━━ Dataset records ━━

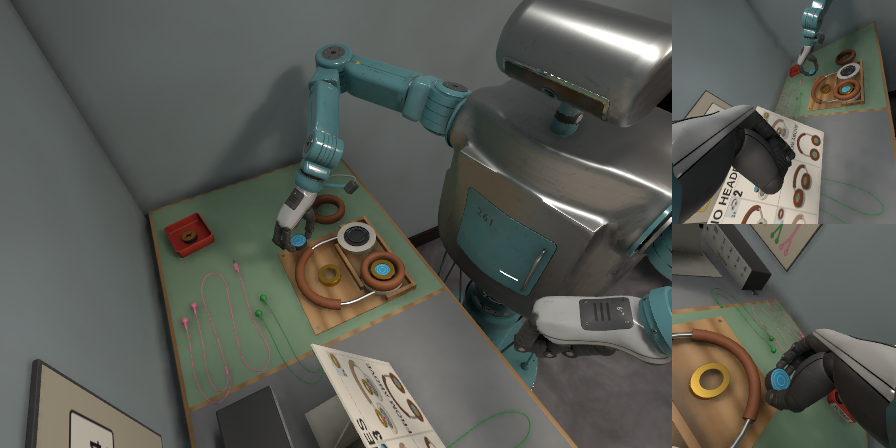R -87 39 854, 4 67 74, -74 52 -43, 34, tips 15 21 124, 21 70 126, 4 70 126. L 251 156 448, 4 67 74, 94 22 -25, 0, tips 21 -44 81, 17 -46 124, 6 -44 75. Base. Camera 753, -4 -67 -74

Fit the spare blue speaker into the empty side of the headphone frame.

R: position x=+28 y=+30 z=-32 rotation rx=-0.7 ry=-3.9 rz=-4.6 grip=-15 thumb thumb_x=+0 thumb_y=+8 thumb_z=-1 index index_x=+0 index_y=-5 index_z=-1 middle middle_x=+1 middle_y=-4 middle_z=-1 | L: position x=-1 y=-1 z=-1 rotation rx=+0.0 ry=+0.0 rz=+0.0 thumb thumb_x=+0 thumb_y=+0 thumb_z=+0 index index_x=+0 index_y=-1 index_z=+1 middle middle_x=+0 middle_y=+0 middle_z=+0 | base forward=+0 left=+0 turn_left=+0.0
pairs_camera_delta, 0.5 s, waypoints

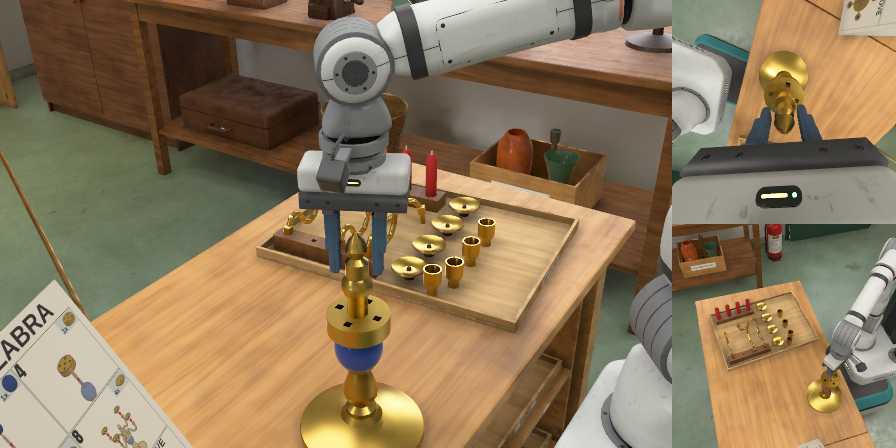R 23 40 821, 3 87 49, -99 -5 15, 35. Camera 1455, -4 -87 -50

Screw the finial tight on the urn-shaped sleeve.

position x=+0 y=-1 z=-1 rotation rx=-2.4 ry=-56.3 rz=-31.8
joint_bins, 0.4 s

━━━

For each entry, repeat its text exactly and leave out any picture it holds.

R -87 39 854, 4 67 74, -74 52 -43, 34, tips 15 21 124, 21 70 126, 4 70 126. L 251 156 448, 4 67 74, 94 22 -25, 0, tips 21 -44 81, 17 -46 124, 6 -44 75. Base. Camera 753, -4 -67 -74

Fit the spare blue speaker into the empty side of the headphone frame.

R: position x=+28 y=+30 z=-32 rotation rx=-0.7 ry=-3.9 rz=-4.6 grip=-15 thumb thumb_x=+0 thumb_y=+8 thumb_z=-1 index index_x=+0 index_y=-5 index_z=-1 middle middle_x=+1 middle_y=-4 middle_z=-1 | L: position x=-1 y=-1 z=-1 rotation rx=+0.0 ry=+0.0 rz=+0.0 thumb thumb_x=+0 thumb_y=+0 thumb_z=+0 index index_x=+0 index_y=-1 index_z=+1 middle middle_x=+0 middle_y=+0 middle_z=+0 | base forward=+0 left=+0 turn_left=+0.0
pairs_camera_delta, 0.5 s, waypoints

R 23 40 821, 3 87 49, -99 -5 15, 35. Camera 1455, -4 -87 -50

Screw the finial tight on the urn-shaped sleeve.

position x=+0 y=-1 z=-1 rotation rx=-2.4 ry=-56.3 rz=-31.8
joint_bins, 0.4 s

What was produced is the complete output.